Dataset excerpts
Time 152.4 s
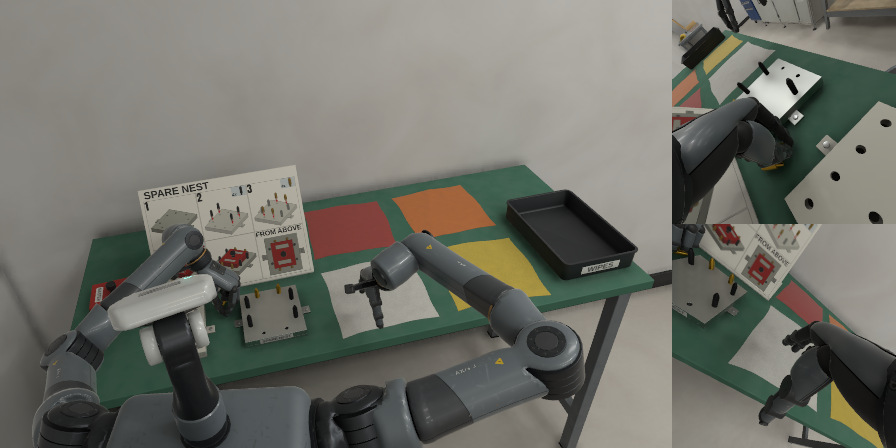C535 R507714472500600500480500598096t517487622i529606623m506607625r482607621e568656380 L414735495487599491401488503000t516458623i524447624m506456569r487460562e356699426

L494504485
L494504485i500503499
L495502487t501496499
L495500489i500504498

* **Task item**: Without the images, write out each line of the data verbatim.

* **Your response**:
Time 152.4 s
C535 R507714472500600500480500598096t517487622i529606623m506607625r482607621e568656380 L414735495487599491401488503000t516458623i524447624m506456569r487460562e356699426

L494504485
L494504485i500503499
L495502487t501496499
L495500489i500504498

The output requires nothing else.